Heri Fulistiawan ยท Rabu, 01 Juli 2020 - 23:15 WIB
Minibus Angkut Belasan Pelajar Masuk Jurang di Lampung, 1 Tewas, Belasan Luka
Warga berusaha mengevakuasi truk tronton yang terjun ke jurang sedalam 20 meter di Hutan Gundih Grobogan, Sabtu (4/1/2020) dini hari. (Foto: iNews/Rustaman Nusantara)

LAMPUNG SELATAN, iNews.id – Minibus nopol BE 2694 GG yang membawa 19 pelajar sekolah menengah atas (SMA) asal Metro dan Bandar Lampung mengalami kecelakaan terjun ke jurang sedalam puluhan meter di jalur arah Pantai Minang Rua, Desa Kelawi, Bakauheni, Lampung Selatan, Rabu (1/7/2020). Akibat kecelakaan itu, satu orang tewas dan belasan lainnya luka-luka.

Belum diketahui penyebab kecelakaan maut itu, namun dugaan sementara akibat rem tidak berfungsi saat melewati turunan tajam.

Korban selamat, M Arva mengatakan, bus tersebut mengangkut 17 pelajar, sopir dan seorang kondektur. Bus masuk wilayah Pantai Minang Rua sekitar pukul 16.30 WIB. “Saya tidak tahu persis kejadiannya karena sangat cepat,” katanya.

Diperoleh informasi, sebelum kejadian sang sopir sempat menolak untuk masuk ke pesisir pantai karena medan jalan curam dan menjadi pertimbangan bagi sopir untuk dapat melintas. Namun, beberapa pelajar memaksa untuk menurunkan bus hingga ke bibir pantai. Nahas, bus meluncur deras tak terkendali hingga akhirnya masuk jurang sedalam kurang lebih 10 meter tepat di sisi kiri jalan menuju Pantai Minang Rua.

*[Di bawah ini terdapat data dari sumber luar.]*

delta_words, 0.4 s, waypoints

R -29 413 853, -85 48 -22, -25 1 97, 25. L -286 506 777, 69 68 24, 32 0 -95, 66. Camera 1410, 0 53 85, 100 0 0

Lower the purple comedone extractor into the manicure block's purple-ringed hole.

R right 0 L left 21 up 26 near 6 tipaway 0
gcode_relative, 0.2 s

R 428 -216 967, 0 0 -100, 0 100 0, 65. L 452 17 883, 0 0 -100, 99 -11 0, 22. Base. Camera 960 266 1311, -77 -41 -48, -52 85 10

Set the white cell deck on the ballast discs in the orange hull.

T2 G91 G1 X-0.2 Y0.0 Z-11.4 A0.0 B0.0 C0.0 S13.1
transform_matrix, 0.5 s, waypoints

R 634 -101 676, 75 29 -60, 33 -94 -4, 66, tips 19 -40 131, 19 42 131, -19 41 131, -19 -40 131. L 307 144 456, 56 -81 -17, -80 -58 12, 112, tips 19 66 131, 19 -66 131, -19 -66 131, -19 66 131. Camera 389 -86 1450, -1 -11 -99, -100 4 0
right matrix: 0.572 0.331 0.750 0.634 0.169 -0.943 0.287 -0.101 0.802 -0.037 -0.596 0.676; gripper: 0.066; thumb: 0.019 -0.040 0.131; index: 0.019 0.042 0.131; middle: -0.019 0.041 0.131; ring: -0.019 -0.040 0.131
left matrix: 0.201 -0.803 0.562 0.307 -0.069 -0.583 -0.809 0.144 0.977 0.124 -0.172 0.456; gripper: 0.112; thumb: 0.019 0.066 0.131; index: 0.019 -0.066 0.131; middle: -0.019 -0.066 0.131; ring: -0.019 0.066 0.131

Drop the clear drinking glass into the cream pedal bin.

Sementara itu, belasan korban luka dievakuasi ke Puskesmas Bakauheni. Mereka terdiri atas 17 pelajar SMA, sopir dan kondektur. Dari 17 korban luka, delapan di antaranya harus dirujuk ke Rumah Sakit Bob Bazar Kalianda karena kondisinya luka berat.

“Satu korban di antaranya meninggal dunia. Sedangkan yang luka ringan dan dapat ditangani berjumlah tujuh orang. Tiga orang sedang di rawat di rumah warga Dusun Minang Rua,” kata Kepala UPT Puskesmas Bakauheni.

Kasus kecelakaan tunggal itu sudah ditangani Polres Lampung Selatan. Petugas juga sudah mengolah tempat kejadian. Dari hasil penyelidikan sementara, kecelakaan terjadi diduga rem minibus tidak berfungsi.

Hingga malam ini, bangkai bus masih berada dasar jurang dan direncanakan baru bisa dievakuasi Kamis (2/7/2020) pagi karena terkendala medan dan ketiadaan alat berat.